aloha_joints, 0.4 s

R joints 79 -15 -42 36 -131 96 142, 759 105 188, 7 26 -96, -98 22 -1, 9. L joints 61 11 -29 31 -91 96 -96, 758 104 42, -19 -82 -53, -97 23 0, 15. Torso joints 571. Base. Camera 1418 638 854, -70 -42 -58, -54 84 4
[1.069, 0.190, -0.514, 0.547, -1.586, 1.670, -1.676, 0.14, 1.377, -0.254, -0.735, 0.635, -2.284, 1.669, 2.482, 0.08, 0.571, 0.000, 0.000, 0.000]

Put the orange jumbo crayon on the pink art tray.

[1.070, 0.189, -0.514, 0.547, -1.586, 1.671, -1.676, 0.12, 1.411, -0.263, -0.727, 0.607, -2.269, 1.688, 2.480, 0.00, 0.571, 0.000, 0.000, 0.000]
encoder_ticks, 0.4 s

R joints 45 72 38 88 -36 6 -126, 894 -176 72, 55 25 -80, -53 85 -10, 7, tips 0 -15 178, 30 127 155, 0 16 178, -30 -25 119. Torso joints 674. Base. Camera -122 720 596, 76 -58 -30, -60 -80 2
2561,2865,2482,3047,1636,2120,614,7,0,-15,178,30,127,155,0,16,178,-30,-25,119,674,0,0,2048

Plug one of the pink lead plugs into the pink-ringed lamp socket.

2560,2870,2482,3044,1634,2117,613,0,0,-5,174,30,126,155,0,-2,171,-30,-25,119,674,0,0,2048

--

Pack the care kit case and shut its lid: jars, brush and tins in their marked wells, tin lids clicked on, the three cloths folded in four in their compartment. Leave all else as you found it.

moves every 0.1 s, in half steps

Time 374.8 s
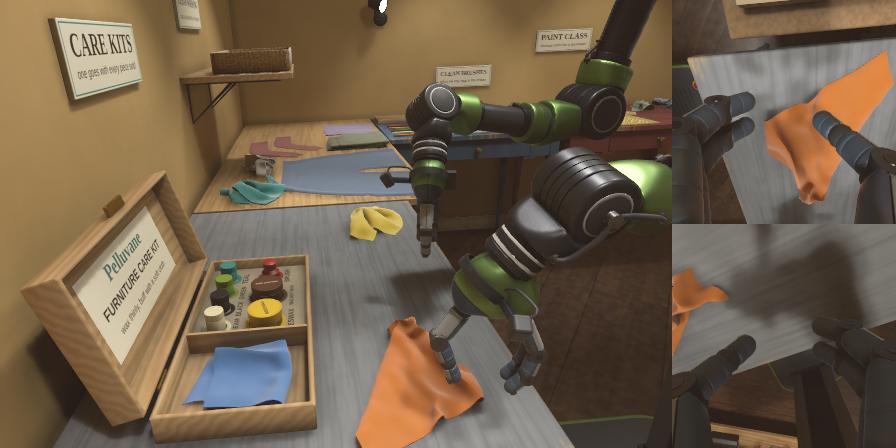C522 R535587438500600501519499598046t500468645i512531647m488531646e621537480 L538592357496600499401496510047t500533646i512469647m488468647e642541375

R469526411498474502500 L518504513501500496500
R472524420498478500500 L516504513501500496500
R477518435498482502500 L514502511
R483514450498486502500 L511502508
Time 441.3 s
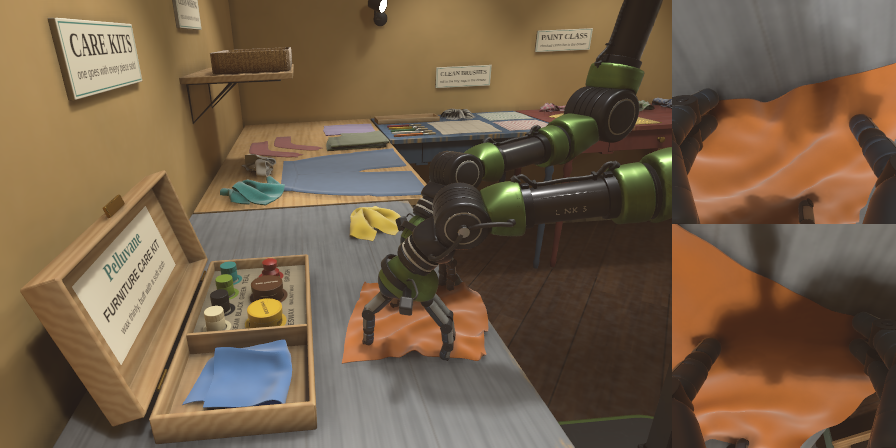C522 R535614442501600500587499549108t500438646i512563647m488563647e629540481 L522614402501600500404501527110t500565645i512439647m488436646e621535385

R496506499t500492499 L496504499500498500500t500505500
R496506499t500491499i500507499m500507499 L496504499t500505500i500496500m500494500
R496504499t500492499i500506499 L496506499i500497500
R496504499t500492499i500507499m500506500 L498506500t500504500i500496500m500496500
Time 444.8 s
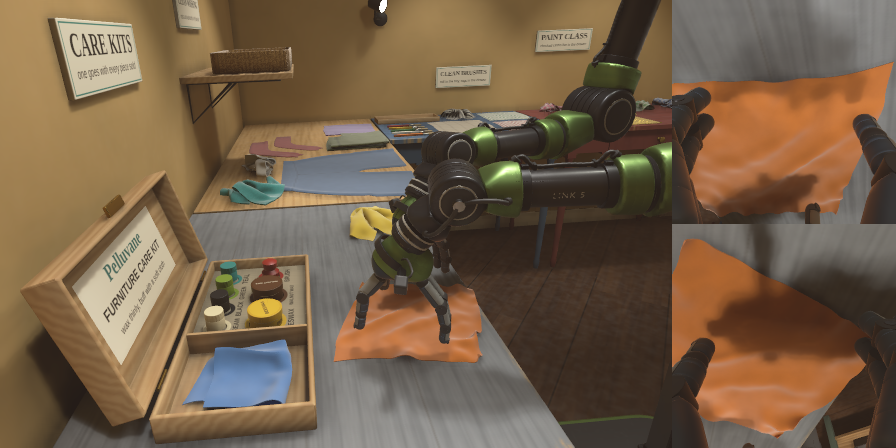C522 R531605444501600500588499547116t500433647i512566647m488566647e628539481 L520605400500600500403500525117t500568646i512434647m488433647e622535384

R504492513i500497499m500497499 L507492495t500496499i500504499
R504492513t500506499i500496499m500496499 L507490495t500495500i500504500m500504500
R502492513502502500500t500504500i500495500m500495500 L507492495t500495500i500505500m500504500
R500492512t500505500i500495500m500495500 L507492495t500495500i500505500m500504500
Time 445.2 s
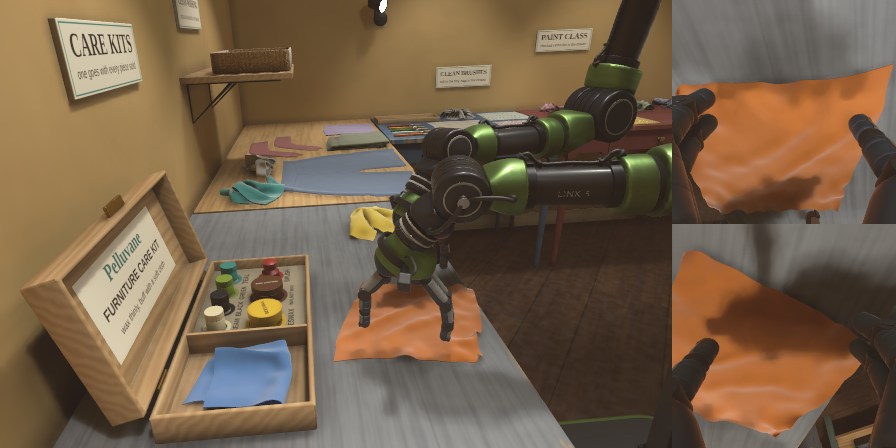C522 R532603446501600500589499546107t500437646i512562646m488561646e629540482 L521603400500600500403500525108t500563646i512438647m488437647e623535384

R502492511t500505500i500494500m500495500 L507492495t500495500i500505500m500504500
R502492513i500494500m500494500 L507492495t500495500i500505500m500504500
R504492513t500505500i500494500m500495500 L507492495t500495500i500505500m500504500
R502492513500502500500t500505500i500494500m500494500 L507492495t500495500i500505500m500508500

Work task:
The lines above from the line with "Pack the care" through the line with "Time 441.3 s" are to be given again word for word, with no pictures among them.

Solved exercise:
Pack the care kit case and shut its lid: jars, brush and tins in their marked wells, tin lids clicked on, the three cloths folded in four in their compartment. Leave all else as you found it.

moves every 0.1 s, in half steps

Time 374.8 s
C522 R535587438500600501519499598046t500468645i512531647m488531646e621537480 L538592357496600499401496510047t500533646i512469647m488468647e642541375

R469526411498474502500 L518504513501500496500
R472524420498478500500 L516504513501500496500
R477518435498482502500 L514502511
R483514450498486502500 L511502508
Time 441.3 s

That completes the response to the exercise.